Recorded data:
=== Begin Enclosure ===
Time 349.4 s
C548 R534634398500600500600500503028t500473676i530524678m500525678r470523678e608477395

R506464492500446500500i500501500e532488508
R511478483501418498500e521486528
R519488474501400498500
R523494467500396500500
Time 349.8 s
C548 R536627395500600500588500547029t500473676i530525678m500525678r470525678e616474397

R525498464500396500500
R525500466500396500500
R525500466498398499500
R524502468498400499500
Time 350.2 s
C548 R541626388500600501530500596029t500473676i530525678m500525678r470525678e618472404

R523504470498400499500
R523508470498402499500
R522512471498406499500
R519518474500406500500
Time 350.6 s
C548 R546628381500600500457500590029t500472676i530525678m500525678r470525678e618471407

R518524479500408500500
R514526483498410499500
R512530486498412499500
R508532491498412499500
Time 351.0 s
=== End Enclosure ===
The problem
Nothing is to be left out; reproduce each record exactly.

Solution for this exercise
Time 349.4 s
C548 R534634398500600500600500503028t500473676i530524678m500525678r470523678e608477395

R506464492500446500500i500501500e532488508
R511478483501418498500e521486528
R519488474501400498500
R523494467500396500500
Time 349.8 s
C548 R536627395500600500588500547029t500473676i530525678m500525678r470525678e616474397

R525498464500396500500
R525500466500396500500
R525500466498398499500
R524502468498400499500
Time 350.2 s
C548 R541626388500600501530500596029t500473676i530525678m500525678r470525678e618472404

R523504470498400499500
R523508470498402499500
R522512471498406499500
R519518474500406500500
Time 350.6 s
C548 R546628381500600500457500590029t500472676i530525678m500525678r470525678e618471407

R518524479500408500500
R514526483498410499500
R512530486498412499500
R508532491498412499500
Time 351.0 s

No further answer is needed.